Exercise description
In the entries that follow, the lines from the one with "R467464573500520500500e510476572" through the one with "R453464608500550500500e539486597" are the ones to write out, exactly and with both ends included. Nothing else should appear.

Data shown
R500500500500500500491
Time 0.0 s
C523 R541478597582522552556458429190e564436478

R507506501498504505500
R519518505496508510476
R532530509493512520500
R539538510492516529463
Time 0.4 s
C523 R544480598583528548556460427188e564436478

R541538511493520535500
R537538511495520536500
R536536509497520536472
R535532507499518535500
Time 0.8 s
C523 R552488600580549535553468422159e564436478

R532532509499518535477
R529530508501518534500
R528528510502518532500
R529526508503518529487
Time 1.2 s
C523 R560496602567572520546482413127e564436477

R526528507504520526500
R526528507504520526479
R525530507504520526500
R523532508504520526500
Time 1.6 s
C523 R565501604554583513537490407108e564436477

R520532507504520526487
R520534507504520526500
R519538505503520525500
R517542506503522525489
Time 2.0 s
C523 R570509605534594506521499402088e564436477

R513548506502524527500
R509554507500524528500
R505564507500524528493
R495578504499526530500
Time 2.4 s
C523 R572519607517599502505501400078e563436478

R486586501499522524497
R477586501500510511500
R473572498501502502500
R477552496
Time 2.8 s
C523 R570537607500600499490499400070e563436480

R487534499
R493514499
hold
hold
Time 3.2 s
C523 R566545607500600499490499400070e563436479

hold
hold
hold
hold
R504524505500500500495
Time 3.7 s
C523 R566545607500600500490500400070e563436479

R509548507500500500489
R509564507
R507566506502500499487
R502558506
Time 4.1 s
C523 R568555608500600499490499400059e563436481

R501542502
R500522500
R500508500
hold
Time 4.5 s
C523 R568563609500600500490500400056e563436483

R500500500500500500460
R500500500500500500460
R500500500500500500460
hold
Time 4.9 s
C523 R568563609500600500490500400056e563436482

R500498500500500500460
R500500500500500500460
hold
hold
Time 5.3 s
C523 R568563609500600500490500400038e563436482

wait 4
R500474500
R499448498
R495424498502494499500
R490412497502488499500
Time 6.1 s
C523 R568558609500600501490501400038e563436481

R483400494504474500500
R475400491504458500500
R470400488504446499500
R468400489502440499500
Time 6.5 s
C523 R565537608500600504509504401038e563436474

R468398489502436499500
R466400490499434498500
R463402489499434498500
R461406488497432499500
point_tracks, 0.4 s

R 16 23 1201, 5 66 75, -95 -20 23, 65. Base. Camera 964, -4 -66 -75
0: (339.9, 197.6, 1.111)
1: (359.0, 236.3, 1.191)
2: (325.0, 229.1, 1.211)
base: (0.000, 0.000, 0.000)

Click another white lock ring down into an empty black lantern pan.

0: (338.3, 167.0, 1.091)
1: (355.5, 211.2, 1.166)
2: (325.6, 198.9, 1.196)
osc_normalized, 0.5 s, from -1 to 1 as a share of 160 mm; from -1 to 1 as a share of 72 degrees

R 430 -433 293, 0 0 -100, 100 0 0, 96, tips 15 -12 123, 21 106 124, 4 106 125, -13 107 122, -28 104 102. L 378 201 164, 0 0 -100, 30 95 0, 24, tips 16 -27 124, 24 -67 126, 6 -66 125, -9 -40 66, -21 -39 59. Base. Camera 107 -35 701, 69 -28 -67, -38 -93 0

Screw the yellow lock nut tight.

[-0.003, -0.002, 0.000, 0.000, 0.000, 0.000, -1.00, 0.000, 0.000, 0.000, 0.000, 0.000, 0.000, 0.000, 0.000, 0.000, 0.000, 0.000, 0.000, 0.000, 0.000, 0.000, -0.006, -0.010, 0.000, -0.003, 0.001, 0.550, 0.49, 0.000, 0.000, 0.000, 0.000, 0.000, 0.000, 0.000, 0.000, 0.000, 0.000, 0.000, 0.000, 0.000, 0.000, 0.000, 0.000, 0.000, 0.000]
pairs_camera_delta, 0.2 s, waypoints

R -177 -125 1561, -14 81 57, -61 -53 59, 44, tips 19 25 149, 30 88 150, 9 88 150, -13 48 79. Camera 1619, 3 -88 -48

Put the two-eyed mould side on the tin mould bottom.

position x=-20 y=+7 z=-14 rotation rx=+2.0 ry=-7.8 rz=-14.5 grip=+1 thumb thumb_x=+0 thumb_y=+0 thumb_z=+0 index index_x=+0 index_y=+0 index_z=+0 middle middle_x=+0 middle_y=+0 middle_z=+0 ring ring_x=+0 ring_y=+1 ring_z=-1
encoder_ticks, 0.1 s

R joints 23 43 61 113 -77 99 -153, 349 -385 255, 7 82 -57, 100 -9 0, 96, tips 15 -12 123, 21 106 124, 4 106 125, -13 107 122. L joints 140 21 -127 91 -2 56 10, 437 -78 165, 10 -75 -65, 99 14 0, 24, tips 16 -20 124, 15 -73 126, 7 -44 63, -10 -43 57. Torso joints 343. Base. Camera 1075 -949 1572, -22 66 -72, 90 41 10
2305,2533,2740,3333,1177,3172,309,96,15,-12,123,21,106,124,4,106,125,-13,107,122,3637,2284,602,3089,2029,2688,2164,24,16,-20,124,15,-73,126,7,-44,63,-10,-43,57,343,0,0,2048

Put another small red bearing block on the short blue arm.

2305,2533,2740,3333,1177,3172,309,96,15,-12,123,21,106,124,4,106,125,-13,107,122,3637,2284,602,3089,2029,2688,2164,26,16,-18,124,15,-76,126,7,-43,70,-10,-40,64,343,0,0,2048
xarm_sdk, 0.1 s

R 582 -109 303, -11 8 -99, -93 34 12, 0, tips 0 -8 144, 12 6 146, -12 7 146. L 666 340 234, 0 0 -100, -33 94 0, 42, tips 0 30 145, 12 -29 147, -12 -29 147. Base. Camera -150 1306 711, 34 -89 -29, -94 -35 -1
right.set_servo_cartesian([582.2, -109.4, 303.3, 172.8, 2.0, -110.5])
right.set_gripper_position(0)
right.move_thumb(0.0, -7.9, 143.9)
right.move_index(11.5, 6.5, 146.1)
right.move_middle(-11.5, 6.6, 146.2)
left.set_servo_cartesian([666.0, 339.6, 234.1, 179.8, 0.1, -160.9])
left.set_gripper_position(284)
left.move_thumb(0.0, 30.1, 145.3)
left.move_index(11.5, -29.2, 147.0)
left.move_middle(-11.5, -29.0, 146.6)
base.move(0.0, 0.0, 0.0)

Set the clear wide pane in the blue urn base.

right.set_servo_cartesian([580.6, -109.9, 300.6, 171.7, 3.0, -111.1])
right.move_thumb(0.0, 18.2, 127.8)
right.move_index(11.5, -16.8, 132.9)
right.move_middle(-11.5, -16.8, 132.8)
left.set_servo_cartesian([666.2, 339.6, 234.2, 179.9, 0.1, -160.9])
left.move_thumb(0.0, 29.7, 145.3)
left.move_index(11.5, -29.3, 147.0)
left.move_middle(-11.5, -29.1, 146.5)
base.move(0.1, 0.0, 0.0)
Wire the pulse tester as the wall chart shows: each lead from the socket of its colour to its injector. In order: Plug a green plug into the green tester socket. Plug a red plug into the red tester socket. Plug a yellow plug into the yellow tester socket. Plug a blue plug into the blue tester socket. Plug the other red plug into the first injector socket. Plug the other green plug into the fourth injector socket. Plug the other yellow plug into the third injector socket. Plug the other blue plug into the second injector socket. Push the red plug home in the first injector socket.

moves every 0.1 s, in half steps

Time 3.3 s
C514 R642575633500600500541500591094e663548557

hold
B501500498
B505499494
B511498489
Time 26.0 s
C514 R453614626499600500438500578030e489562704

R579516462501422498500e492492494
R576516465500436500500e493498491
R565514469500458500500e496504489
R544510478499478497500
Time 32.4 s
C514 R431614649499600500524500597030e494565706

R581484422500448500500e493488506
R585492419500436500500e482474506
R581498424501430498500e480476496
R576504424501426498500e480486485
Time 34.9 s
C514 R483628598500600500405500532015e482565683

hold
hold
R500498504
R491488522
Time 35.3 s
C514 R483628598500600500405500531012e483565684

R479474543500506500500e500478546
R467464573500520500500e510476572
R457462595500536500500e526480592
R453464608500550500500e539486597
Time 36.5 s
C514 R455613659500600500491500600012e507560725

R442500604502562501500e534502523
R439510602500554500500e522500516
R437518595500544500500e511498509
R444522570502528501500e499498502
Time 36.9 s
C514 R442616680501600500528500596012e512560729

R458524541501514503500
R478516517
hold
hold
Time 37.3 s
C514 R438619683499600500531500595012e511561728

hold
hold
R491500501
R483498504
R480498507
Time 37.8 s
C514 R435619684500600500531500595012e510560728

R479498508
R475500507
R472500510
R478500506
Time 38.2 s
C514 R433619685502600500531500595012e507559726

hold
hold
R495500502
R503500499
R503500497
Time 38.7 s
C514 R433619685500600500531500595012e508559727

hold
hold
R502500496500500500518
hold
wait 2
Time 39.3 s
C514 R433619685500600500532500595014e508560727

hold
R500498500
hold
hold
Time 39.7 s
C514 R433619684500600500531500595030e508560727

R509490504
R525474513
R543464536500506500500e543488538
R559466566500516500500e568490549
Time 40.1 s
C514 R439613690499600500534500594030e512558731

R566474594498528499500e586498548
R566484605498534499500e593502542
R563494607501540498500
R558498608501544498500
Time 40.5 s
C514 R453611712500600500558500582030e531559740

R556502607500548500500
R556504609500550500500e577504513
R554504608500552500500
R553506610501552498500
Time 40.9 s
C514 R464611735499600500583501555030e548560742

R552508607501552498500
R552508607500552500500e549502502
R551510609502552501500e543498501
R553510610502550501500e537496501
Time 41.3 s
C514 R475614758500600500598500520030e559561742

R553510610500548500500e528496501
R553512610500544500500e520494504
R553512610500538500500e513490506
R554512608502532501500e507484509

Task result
R467464573500520500500e510476572
R457462595500536500500e526480592
R453464608500550500500e539486597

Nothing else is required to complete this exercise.